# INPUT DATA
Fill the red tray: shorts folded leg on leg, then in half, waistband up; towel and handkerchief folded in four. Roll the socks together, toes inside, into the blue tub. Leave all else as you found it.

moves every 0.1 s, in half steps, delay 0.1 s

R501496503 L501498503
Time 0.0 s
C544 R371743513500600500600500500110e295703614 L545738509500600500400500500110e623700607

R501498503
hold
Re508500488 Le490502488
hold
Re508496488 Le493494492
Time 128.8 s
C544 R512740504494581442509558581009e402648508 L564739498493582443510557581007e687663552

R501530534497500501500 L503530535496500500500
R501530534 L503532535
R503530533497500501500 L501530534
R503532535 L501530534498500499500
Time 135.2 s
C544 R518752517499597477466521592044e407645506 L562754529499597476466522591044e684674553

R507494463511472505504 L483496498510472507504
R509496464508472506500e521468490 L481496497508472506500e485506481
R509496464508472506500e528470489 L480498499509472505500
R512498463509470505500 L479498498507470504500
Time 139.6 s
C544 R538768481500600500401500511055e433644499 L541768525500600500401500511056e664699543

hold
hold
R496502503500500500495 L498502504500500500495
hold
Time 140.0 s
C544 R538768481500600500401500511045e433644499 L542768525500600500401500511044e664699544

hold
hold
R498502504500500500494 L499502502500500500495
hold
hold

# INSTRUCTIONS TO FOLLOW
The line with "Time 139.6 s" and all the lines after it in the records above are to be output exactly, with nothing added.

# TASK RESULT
Time 139.6 s
C544 R538768481500600500401500511055e433644499 L541768525500600500401500511056e664699543

hold
hold
R496502503500500500495 L498502504500500500495
hold
Time 140.0 s
C544 R538768481500600500401500511045e433644499 L542768525500600500401500511044e664699544

hold
hold
R498502504500500500494 L499502502500500500495
hold
hold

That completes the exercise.